La Commissione da tempo sostiene l’urgenza del refarming della banda dei 700 MHz, ma la versione finale della strategia è stata riscritta in modo da indicare che tale refarming terrà conto delle “esigenze specifiche della distribuzione audiovisiva”. Tuttavia in una nota il “Wider Spectrum Group”, che rappresenta l’industria del broadcasting, ha dichiarato di aver bisogno di qualcosa di più. Già prima della presentazione della strategia, il gruppo si era lamentato in una lettera al presidente Jean-Claude Juncker che la Commissione non stava riconoscendo adeguatamente la “connessione tra l’assegnazione dello spettro e i posti di lavoro nell’industria locale creativa e della cultura, il pluralismo e la diversità dei media” e sottolineava che lo spettro è indispensabile per il “modello audiovisivo dell’Europa”. Il gruppo avrebbe preferito il mantenimento della proposta di Pascal Lamy che prevedeva sì il refarming dei 700 MHz ma conservava il resto della banda UHF per le trasmissioni terrestri fino almeno al 2030.
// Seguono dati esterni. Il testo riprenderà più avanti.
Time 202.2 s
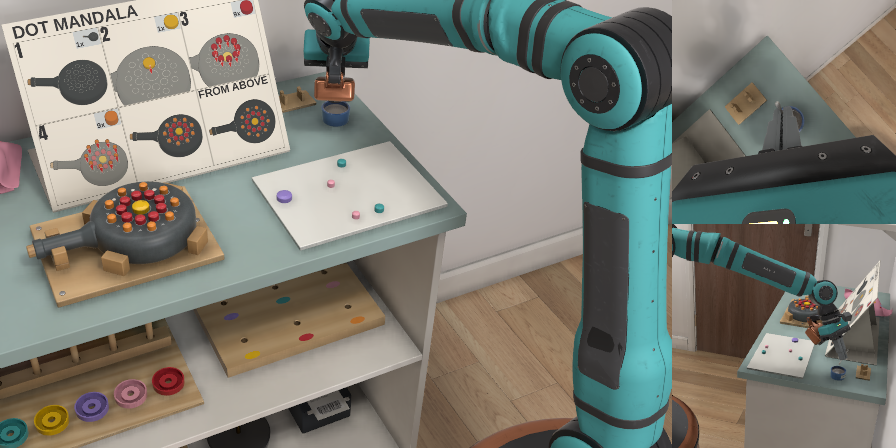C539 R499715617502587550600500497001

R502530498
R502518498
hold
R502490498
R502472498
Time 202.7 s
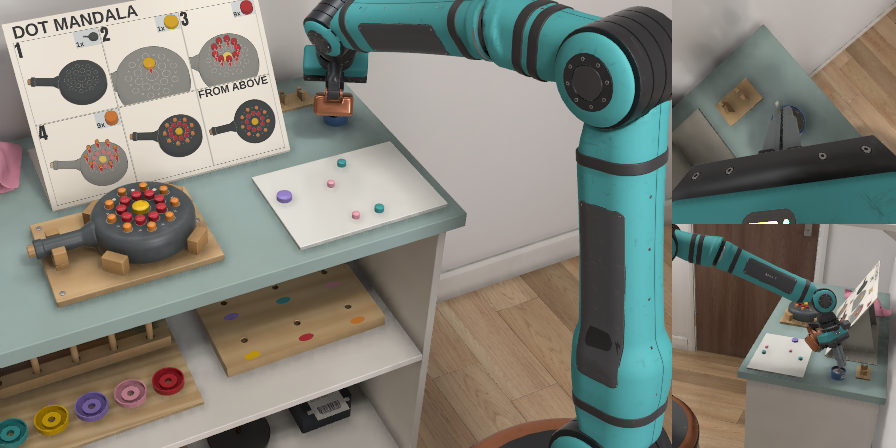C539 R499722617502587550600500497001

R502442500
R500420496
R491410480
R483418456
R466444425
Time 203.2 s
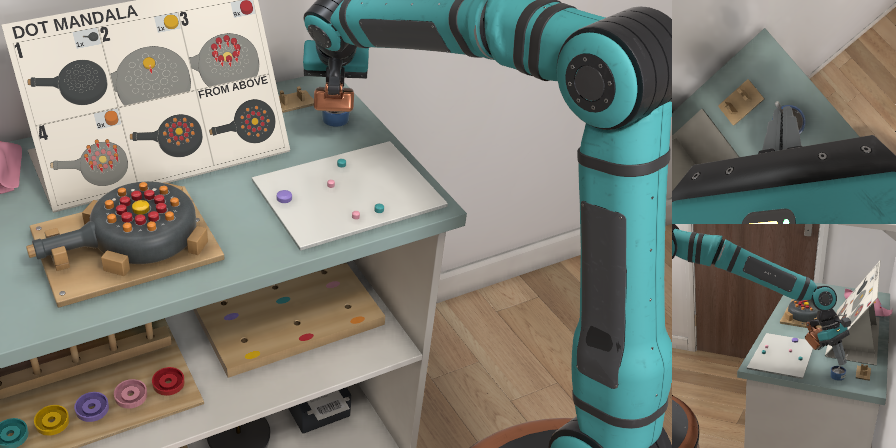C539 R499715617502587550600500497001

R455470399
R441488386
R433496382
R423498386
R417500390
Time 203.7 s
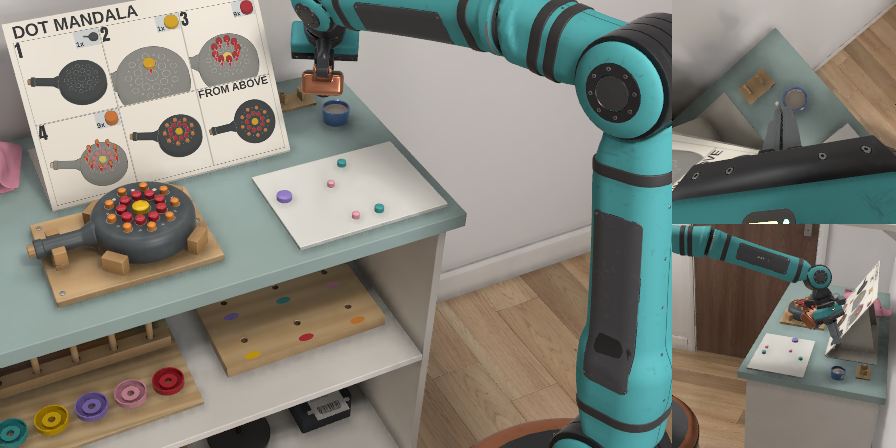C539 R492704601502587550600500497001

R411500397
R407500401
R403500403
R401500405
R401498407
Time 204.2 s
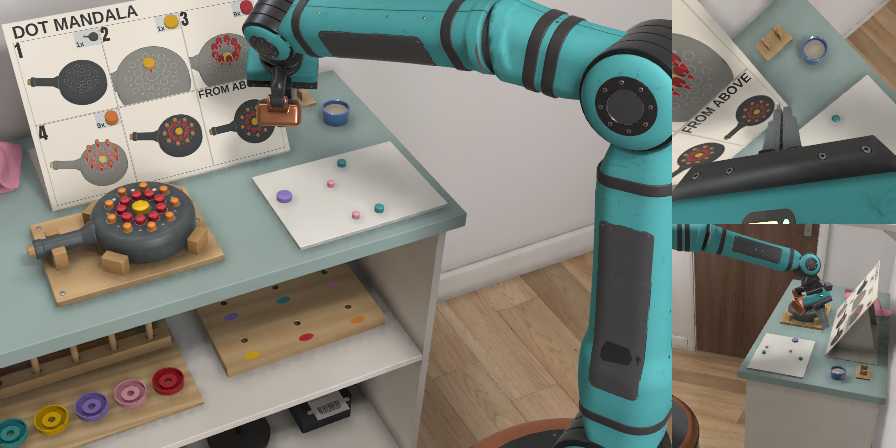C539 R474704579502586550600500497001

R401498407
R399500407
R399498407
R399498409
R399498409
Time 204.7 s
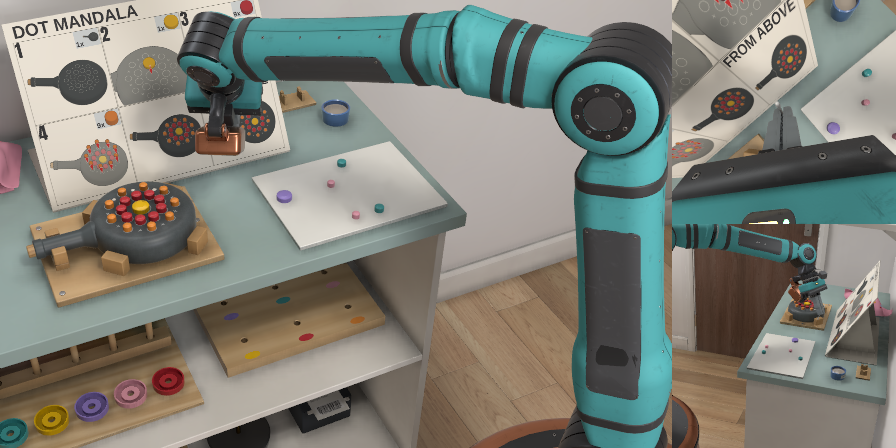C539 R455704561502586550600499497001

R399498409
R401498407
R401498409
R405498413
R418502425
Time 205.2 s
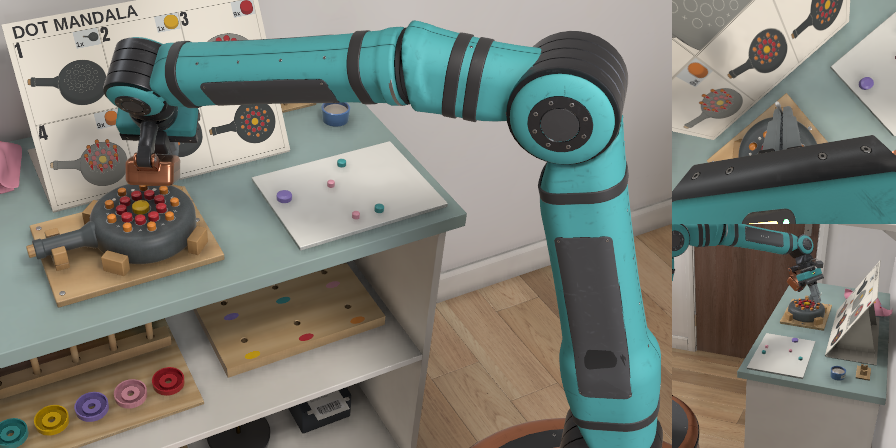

Per il resto, la strategia della Commissione sullo spettro ha incontrato commenti favorevoli: la European Competitive Telecommunications Association (Ecta) si è detta soddisfatta dall’accento posto sulla concorrenza nel settore telecom e la European Telecommunication Network Operators’ association (Etno) ha invitato la Commissione ad agire presto per rimuovere le barriere agli investimenti e provvedere al “rilascio coordinato” della banda dei 700 MHz per i servizi di banda larga mobile. Anche la Gsm Association ha commentato dicendo che l’Europa ha bisogno di rendere disponibile, presto e in modo coordinato, più spettro per il mobile broadband.